Then answer my question. Talk is cheap.
I went back to the post in question, and for the life I me, I can't see where I never answered anything that had your question mark behind it to the best of my ability.
Ahh I see how this goes. You attack calling the Virgin Mary a pagan idea and defend your position to do so using a criteria you can't use yourself regarding the most important tool your faith is founded upon.
I think that the belief of PofJ that Jesus passed as a brilliance of light from pregnancy to a child is a Gnostic idea rather.
There is no tying Perpetual Virginity back to any apostolic teaching that I am aware of. On the other hand, this is a practice from paganism.
Either way, even pseudo-epigraphia don't affirm the idea, so my criticism-not my attack, but my criticism- of Sacred Tradition is that it is circumventing known apostolic teaching.
Given the plethora of heterodox ideas that abounded at this time (which in itself is a intutive testimony to the idea that something as extraordinary as a Resurrection historically occurred), this idea of making dogma out of ideas that cannot be tied to apostolic teaching is dangerous.
Sure the idea of spiritual virginity, and the semi-divine Queen of Heaven that grew out of this ideal, was very popular among early Christians. It was popular in the cults of virginity that preceded Christianity. I don't know if Judaism of the time had its own Temple Virgins too. Maybe they did. Usually though, such nazarite vows would not be associated with betrothals to older gentlemen, I don't think.
But I'm the one uncharitable
Yes.
Not to the core. Redemption is still a possibility, I think.

Like I say, beyond the snarkiness, I hear the sound of idols crashing to the ground. A faith based on historic claims of truth intrinsically requires historic evidence for those claims.
The claim is that ours is an apostolic church. I honestly see that the evidence is lacking for making some of the claims made by Catholic Dogma and EO liturgy.
I am not saying that the EV claim was not a very popular and even early in Christian history. I am simply saying that without evidence, it cannot be called apostolic.
And since it is that claim that is driving the interpretation of Scripture toward either the cousin or step-brother theories of Jerome and PofJ, the more natural reading of Scripture would seem to apply here, just as it does in the case of Moses and Miriam and Aaron, for example.

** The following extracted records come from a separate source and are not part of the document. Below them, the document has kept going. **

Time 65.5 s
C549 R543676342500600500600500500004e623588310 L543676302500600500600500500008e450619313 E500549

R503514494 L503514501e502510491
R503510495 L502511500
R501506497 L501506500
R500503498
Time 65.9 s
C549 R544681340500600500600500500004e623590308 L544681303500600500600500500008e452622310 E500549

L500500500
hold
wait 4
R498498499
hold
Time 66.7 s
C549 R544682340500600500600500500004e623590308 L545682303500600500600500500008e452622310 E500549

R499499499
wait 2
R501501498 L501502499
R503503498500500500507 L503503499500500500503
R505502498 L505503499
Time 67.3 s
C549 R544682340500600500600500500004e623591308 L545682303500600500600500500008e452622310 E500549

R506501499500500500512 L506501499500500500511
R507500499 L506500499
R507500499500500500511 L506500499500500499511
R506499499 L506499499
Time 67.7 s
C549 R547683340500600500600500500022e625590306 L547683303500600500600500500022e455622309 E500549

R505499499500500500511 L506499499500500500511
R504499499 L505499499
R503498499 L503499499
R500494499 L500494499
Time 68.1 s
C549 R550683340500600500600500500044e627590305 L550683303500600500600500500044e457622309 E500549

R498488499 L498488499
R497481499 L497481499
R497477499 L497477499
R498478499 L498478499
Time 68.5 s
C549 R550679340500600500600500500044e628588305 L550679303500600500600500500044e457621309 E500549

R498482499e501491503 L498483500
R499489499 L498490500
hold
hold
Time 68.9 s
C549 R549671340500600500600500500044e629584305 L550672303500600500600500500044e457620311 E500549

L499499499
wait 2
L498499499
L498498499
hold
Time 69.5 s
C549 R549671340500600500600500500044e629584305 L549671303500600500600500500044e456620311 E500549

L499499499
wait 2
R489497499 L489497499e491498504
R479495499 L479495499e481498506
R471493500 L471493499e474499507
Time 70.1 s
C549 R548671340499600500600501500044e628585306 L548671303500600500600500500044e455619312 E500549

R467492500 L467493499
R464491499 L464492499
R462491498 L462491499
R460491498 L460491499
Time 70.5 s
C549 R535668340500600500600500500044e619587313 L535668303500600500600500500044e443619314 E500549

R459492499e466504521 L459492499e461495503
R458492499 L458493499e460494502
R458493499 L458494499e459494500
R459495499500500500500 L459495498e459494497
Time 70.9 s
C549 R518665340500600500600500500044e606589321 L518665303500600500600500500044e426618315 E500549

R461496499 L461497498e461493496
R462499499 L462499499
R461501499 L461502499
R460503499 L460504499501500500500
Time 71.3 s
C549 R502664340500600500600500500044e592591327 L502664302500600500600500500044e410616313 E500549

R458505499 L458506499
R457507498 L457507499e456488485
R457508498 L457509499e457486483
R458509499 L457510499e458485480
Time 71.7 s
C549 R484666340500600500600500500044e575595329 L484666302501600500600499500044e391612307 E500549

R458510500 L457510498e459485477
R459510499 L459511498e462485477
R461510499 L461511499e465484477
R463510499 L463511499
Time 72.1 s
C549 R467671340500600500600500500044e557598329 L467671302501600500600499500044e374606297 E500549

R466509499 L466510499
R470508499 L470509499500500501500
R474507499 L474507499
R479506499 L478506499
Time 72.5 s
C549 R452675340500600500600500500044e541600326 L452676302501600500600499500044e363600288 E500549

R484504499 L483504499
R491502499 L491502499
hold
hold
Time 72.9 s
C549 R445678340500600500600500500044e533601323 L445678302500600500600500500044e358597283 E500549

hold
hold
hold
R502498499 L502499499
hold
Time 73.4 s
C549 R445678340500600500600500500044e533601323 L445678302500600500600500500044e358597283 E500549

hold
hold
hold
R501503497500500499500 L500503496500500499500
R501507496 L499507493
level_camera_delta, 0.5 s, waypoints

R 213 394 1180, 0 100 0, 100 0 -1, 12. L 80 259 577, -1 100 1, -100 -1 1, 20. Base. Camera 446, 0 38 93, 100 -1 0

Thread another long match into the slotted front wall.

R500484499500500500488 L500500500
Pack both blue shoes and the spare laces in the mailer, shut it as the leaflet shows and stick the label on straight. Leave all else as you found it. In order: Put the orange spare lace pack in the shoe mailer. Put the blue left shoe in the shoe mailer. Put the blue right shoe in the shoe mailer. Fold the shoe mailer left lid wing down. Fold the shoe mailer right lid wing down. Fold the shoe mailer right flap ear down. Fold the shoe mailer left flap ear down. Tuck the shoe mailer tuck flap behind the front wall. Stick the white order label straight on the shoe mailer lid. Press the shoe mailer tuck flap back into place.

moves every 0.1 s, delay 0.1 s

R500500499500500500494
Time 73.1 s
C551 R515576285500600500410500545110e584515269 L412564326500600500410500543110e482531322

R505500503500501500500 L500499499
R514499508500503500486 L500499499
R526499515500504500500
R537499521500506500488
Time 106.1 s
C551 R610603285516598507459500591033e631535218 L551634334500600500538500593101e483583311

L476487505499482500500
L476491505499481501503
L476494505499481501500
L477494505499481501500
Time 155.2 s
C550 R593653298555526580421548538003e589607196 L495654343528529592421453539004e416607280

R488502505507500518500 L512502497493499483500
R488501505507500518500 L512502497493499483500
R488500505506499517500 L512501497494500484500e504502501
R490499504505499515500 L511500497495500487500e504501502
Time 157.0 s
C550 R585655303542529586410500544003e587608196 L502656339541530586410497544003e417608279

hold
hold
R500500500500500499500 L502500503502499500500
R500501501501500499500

The Scriptural word used for the relationship between Mary and Elizabeth for example is never adelphi, but a word that is commonly translated as relative or cousin.
That word is available to scripture too then, if some degrees of separation are desired for texts where some additional details would not be obvious.
I have no dogma either way, but a variety of Protestants have made the better arguments here for me, that's all. My own personal bias is not towards Protestantism actually. But my integrity tells me to acknowledge that theirs are the better arguments being put forth in this case
...because I throw it back at you so you can see the hypocrisy of such a statement. Then you play the victim.
I am not playing the victim. I simply try to restrain myself so that the moderators don't have to keep on reminding me that posting is a privilege, and not a right for me here.
And does disagreeing with certain Catholic teachings from Sacred Tradition automatically make everyone else a hypocrite?!!!
I was only talking about your current 66 Book canon, not the other Books included. See, I was even making it easier for you.
I have no problem with the 66 or even more. I think that the decision was a proper one for the church to make. It was a reasoned decision, based on prayer of course, but also the universality of use of these books throughout Christianity, and historic associations with the apostolic traditions.
Like I say, I don't see why that is a problem for anyone.
My debate has never been that the proto be used to create doctrine. So everything else you said there was more of a waste of time than anything.
Well, in a sense, there has been time wasted. But ultimately anything that helps firm my faith and my understanding of the parameters of that faith is not time wasted for me, at least.
PofJ has ideas shared more by the EO than the RCC, for sure.
Like Standing Up already told you, he is helping you to make your case for the Jerome theory here, by so thoroughly debunking the PofJ ideas as false and contradictory to Scripture.
And like CJ repeatedly say, there is nothing in this PofJ that would support the tangentially related Dogma of Mary anyway. It is at best damage control against the idea that neither the birth of Jesus nor the birth of any subsequent brothers did anything to destroy the pristine maidenhead of Mary.
Its ideas did not make it in the RCC liturgy anyways.
So are you willing to move on to Jerome then finally?